Validate Nginx configuration file syntax.
$ sudo nginx -t
nginx: the configuration file /etc/nginx/nginx.conf syntax is ok
nginx: configuration file /etc/nginx/nginx.conf test is successful
Restart the Nginx service.
$ sudo systemctl restart nginx
Step 10 - Access and use Graphite
Visit in a browser URL https://graphite.example.comand you will see the following screen.
Click the login link in the upper right corner to open the login page. Enter the superuser credentials you created in step 5 and press the Login button to continue.

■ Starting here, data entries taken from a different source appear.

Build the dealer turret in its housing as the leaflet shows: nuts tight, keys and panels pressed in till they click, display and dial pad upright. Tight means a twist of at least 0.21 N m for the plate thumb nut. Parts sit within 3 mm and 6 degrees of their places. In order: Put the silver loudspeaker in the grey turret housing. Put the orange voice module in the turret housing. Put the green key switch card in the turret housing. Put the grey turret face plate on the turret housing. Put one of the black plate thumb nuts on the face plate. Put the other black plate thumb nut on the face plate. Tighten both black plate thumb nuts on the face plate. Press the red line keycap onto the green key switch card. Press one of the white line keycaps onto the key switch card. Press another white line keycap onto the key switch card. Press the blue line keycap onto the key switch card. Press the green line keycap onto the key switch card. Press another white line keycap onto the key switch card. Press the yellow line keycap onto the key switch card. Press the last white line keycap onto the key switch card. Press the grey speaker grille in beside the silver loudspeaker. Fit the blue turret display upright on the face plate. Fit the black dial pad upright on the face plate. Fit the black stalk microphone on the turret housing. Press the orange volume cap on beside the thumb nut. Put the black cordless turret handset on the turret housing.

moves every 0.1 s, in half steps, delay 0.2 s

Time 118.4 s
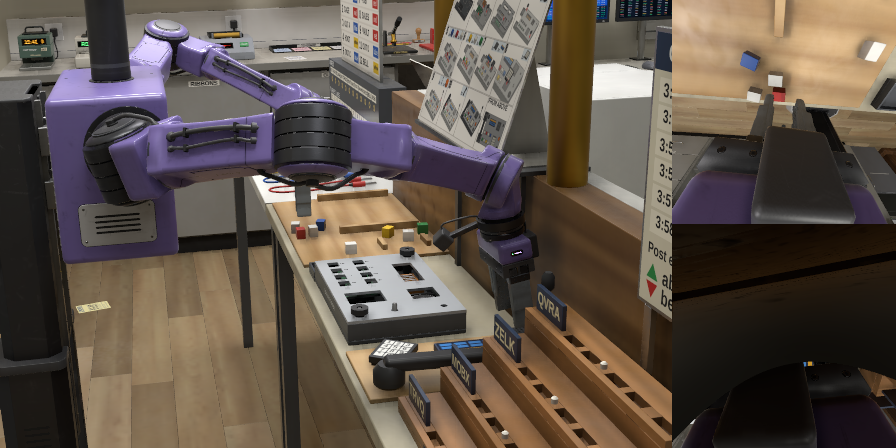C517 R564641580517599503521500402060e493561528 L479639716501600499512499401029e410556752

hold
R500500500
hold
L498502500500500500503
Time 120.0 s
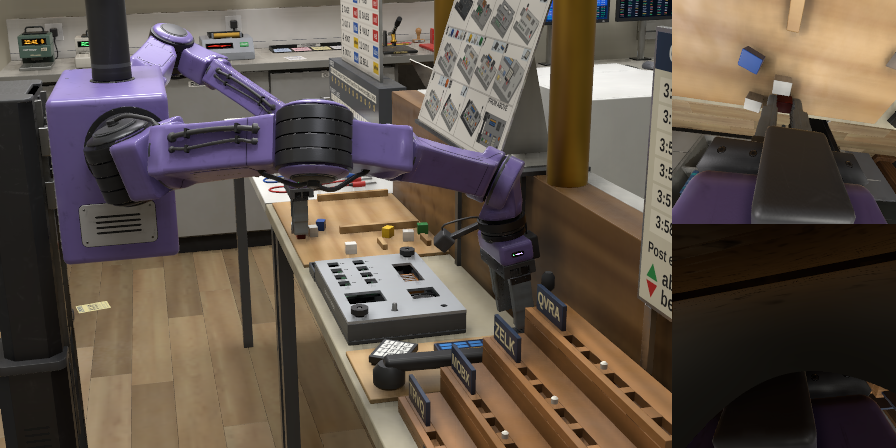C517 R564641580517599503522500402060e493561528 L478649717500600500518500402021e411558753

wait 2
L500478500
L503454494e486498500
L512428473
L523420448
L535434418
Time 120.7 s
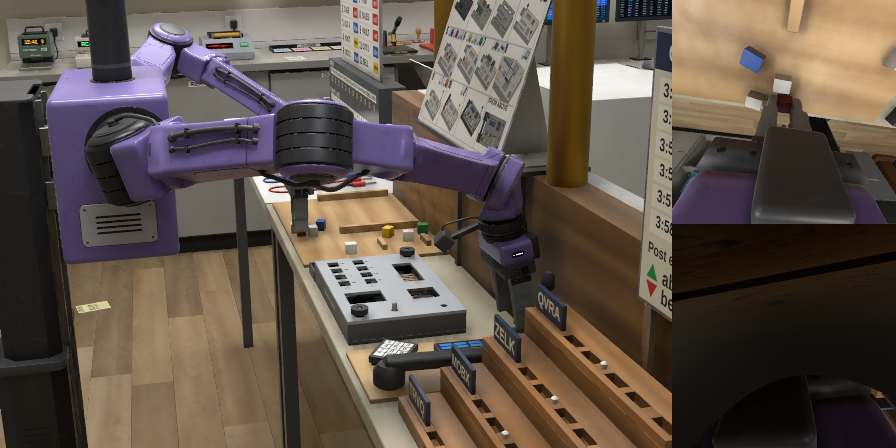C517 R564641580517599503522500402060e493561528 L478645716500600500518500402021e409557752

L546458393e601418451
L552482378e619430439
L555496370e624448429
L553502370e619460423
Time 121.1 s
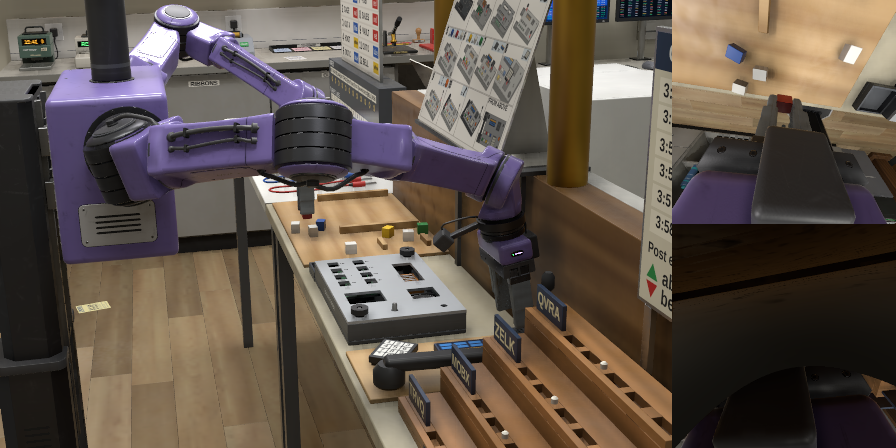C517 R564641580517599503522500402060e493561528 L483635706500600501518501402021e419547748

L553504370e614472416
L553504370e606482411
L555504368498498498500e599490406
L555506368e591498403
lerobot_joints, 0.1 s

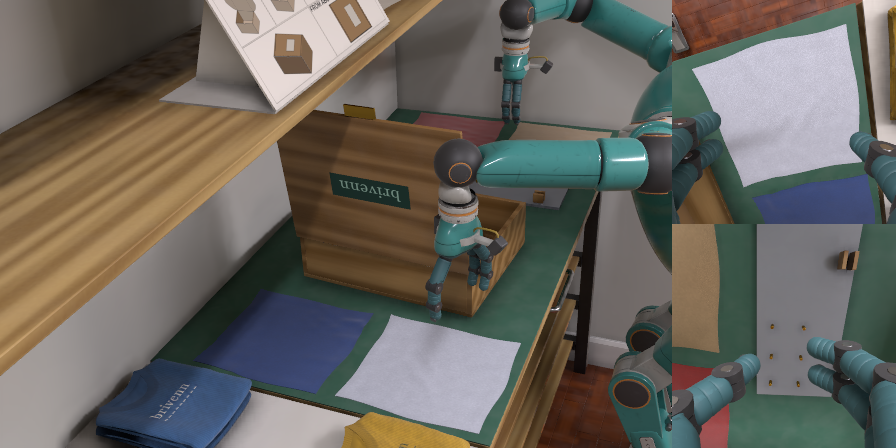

There are several ways to provide data to Graphite. We added a pattern matcher to the Storage schema, according to which any schema starting with test will be recorded as our schema. Let's add some random data using the following command.
$ echo "test.count 9 `date +%s`" | nc -q0 127.0.0.1 2003;
This will add a data metric with a value of 9 to the system. Let's add more data by looping through the values.
$ for i in 4 6 8 16 2; do echo "test.count $i `date +%s`" | nc -q0 127.0.0.1 2003; sleep 6; done
Go back to the Graphite dashboard and open Metrics >> test >> count from the left sidebar. You should see something similar to the following.
You can start monitoring with it now. You can also combine it with Grafana for a high level of customization.